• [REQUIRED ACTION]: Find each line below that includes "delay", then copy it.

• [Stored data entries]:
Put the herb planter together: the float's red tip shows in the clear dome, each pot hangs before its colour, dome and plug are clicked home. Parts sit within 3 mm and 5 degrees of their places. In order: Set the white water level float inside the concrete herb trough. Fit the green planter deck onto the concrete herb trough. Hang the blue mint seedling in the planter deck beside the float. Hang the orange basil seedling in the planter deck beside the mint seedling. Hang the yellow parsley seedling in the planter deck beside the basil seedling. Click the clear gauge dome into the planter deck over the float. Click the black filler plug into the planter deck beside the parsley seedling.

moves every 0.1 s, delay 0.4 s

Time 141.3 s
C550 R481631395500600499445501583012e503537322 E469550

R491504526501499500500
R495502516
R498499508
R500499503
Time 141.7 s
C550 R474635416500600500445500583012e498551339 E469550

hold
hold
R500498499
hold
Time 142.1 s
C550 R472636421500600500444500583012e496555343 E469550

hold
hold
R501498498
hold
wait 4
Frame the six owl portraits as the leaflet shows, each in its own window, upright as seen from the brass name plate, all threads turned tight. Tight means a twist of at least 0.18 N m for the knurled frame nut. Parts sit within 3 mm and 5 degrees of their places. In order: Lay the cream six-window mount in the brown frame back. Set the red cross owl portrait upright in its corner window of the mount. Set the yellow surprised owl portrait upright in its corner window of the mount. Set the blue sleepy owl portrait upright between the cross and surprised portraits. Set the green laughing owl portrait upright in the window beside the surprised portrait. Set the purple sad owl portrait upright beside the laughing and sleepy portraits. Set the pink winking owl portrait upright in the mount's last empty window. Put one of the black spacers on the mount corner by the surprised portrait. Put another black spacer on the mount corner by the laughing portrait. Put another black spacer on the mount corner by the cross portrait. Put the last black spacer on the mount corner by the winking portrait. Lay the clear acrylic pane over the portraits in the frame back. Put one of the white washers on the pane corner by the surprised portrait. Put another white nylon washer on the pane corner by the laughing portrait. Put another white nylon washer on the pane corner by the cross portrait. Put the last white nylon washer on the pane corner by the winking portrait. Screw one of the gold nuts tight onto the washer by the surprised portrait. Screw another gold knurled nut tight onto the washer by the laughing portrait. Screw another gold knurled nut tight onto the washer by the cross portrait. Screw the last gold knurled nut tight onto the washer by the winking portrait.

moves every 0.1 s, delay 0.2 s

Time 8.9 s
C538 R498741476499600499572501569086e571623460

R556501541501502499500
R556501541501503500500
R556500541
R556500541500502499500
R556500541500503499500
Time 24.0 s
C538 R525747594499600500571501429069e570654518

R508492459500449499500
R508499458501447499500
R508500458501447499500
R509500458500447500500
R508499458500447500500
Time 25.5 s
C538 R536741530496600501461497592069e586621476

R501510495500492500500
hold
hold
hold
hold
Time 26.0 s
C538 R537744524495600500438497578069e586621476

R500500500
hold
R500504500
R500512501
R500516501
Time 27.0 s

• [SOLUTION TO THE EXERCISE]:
moves every 0.1 s, delay 0.4 s
moves every 0.1 s, delay 0.2 s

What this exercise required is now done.